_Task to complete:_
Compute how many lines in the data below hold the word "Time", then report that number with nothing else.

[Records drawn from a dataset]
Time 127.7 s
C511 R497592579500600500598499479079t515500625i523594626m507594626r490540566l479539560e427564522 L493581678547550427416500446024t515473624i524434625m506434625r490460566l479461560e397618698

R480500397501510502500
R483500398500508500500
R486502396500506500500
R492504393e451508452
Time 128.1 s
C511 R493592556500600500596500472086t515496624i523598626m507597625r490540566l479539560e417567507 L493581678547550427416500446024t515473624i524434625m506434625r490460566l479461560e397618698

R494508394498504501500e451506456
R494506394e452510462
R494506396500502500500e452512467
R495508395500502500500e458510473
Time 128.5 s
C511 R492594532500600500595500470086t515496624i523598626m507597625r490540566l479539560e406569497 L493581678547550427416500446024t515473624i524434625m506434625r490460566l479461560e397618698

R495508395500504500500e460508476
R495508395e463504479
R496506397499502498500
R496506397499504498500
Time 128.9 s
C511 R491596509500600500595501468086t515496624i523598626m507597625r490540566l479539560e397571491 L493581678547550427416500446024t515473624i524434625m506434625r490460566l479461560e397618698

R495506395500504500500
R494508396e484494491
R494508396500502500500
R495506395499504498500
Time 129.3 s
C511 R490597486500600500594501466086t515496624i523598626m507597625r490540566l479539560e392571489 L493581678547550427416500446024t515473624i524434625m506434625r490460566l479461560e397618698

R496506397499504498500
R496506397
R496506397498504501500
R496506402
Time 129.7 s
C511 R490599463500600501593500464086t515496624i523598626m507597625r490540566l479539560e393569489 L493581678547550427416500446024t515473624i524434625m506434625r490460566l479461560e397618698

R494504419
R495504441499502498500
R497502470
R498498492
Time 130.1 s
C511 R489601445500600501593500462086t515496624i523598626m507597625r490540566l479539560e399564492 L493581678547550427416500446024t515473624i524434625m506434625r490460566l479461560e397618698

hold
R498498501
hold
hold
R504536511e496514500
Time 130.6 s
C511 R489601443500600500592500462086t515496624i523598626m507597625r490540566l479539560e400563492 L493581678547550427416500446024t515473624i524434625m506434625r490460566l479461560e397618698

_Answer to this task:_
8